Tuesday, February 12, 2008

Charity and Emo, a Match Made in Heaven?

So I find myself doing a lot of volunteer/charity work lately. Next thing on deck? Donate my time and art to a fundraiser for the Arts in Kansas City. It's something I feel very passionate about, but for the moment I'm... I don't know how to explain it... I don't want to make another "pretty" picture, I want the work to have substance. I always told my friends that the greatest art was art that had narrative. So as long as a piece of art spoke to you in some way, shape, or form, that dialog is just as valid form of a appreciate of art as any. And you can tell any houtie-toutie Art History Major that says otherwise to fuck off.

But for the moment I am not concerned with the viewer, but more with myself. I want this to have some greater substance for me. To tell a story, rather then just have one interpreted when sometimes there was no story to be told.

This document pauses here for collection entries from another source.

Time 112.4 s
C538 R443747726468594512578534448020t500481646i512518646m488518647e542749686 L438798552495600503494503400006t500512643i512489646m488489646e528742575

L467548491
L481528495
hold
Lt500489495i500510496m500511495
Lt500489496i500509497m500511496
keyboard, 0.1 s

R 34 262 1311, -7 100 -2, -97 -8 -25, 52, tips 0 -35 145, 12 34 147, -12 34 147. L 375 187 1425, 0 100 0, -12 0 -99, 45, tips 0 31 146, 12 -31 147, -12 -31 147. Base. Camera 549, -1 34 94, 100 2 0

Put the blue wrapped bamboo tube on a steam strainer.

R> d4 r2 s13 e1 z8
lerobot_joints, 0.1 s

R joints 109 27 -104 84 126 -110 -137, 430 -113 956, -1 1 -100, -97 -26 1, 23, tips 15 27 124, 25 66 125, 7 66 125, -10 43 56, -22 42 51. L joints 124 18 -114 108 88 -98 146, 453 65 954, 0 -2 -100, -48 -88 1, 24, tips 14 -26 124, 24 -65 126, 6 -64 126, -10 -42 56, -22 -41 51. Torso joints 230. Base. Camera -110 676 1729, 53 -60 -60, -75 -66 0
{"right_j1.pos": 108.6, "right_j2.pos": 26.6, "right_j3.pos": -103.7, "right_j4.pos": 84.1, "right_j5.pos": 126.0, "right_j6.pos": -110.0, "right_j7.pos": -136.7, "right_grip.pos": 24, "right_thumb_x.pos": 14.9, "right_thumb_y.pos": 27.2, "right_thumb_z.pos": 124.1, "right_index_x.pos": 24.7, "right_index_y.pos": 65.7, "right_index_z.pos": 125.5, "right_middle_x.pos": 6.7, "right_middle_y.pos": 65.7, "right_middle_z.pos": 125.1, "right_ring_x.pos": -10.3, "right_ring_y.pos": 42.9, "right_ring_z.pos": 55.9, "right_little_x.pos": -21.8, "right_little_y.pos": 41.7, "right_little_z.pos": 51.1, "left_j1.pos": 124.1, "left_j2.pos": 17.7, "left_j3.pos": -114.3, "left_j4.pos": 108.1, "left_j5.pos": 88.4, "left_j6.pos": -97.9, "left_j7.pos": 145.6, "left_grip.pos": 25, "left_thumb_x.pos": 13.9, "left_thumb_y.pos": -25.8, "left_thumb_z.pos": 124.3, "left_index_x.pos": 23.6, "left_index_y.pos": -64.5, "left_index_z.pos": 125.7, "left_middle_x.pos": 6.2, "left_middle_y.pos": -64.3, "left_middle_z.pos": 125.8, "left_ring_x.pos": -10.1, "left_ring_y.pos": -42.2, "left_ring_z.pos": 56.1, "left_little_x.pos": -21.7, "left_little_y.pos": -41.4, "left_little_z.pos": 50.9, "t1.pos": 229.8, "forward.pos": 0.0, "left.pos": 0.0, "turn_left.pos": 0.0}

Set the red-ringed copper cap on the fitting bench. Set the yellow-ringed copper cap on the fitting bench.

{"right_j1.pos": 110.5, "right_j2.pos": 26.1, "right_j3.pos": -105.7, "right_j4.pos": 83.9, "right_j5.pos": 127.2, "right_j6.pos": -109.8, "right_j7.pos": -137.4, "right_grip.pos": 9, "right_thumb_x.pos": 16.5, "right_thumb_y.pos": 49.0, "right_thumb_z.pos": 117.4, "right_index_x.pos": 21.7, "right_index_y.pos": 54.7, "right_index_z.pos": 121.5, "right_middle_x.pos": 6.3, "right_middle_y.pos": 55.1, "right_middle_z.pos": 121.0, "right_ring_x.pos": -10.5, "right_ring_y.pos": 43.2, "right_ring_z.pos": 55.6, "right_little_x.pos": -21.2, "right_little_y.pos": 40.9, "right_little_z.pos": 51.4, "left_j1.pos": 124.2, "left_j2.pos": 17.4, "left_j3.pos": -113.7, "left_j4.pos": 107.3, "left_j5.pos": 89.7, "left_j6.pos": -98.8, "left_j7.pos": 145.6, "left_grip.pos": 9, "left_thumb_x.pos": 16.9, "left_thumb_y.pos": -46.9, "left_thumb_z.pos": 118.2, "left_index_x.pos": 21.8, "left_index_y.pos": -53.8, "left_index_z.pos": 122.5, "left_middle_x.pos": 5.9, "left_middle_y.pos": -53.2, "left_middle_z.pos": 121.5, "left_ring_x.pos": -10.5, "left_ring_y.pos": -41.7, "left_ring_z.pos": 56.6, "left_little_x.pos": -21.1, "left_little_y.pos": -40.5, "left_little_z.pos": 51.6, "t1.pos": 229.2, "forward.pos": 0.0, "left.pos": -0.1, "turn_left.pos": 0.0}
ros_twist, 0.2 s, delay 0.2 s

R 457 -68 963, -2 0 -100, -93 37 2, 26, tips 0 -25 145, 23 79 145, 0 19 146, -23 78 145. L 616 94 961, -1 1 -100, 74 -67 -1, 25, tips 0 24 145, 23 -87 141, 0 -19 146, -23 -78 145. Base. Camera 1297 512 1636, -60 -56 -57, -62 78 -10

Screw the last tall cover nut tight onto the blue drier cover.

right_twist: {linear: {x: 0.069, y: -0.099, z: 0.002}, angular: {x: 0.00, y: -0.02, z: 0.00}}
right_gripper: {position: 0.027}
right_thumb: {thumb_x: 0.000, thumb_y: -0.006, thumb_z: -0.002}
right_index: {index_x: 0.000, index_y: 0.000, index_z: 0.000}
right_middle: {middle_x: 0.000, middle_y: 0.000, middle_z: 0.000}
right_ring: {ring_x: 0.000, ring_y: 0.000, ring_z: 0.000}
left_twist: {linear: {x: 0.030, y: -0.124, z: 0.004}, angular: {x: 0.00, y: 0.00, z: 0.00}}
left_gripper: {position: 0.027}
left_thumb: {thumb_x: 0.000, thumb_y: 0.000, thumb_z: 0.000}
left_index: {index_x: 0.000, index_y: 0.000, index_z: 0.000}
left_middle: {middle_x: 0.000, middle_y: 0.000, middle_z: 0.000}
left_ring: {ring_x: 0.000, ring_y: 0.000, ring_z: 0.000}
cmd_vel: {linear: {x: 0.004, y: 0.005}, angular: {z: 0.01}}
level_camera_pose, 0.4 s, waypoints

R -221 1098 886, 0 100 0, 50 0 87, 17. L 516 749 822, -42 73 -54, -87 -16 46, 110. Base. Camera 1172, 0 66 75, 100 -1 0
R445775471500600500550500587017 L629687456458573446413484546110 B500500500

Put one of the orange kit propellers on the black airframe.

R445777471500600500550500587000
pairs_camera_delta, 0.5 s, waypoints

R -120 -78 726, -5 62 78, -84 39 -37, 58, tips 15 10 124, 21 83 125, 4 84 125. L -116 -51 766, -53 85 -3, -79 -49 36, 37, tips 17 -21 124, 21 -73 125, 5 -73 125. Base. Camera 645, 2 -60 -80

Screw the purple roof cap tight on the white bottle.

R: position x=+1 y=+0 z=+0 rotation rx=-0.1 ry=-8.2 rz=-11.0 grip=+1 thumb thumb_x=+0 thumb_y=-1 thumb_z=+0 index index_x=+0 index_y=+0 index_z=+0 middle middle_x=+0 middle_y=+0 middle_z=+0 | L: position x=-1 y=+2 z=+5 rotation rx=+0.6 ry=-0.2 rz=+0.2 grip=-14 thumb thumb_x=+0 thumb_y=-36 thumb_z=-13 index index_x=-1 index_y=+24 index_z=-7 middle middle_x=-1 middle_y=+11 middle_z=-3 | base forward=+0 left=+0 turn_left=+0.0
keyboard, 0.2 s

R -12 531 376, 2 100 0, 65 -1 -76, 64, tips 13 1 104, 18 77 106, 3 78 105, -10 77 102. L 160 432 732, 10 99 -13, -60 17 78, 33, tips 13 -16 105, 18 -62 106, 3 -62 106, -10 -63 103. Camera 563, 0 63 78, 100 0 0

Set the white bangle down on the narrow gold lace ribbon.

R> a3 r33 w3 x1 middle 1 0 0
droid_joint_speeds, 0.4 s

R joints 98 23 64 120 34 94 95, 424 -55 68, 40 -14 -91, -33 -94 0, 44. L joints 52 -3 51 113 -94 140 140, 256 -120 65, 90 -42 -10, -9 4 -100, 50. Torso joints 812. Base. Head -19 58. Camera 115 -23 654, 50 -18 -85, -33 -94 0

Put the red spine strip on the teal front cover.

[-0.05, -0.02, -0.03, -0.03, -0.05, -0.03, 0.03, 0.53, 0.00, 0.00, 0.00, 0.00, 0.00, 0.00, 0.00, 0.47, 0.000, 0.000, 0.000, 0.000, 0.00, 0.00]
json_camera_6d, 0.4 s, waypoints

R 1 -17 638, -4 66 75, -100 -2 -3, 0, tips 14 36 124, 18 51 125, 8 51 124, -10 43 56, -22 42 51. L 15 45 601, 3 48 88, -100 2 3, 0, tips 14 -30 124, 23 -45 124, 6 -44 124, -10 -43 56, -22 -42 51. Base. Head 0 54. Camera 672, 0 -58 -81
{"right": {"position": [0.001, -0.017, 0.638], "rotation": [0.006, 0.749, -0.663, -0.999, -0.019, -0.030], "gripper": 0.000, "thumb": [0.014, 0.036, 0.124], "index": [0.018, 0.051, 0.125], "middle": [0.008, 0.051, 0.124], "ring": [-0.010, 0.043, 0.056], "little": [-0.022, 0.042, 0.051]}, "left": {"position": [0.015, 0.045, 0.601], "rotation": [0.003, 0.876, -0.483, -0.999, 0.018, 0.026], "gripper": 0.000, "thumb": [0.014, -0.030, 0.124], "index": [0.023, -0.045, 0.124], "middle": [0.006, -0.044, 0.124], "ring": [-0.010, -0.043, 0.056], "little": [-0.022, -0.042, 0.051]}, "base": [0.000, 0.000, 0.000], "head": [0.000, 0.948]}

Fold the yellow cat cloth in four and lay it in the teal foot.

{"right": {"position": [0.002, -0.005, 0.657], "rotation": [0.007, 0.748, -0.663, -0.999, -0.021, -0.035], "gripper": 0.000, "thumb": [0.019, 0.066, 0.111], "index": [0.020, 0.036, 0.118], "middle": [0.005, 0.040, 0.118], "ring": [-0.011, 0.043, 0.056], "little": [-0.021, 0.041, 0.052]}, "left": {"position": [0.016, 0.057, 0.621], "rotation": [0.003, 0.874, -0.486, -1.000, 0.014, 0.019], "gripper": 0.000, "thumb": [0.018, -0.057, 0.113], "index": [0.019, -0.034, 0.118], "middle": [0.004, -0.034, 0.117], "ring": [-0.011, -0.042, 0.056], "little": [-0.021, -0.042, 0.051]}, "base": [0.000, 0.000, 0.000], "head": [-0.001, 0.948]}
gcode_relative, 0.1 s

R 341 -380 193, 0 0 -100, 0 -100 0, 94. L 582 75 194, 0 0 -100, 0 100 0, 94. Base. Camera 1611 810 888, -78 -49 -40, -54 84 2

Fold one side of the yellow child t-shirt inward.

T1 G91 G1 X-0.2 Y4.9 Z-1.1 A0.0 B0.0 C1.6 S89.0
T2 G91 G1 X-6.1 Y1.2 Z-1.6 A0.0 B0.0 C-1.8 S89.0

Outside of my sequential work (read: comics), I've never really had this thought process before when it came to my personal work. And for better or for worse, I can say that I haven't been happy in my life as of late... not upset or sad either. So I guess that leaves me in some strange middle limbo. But that leaves some indulgent emo boogie behind... And I don't know how much I'm a fan of that. But when it comes to the task to producing work... might be useful... probably not.

Anyway, this is me, venting, sharing, probably at a time when I should be drawing or painting. I don't know.

Anyway, if you're in KC, I'll post when the art appreciation goes down, and you can tell me if I'm a art communicating failure. (nice huh?)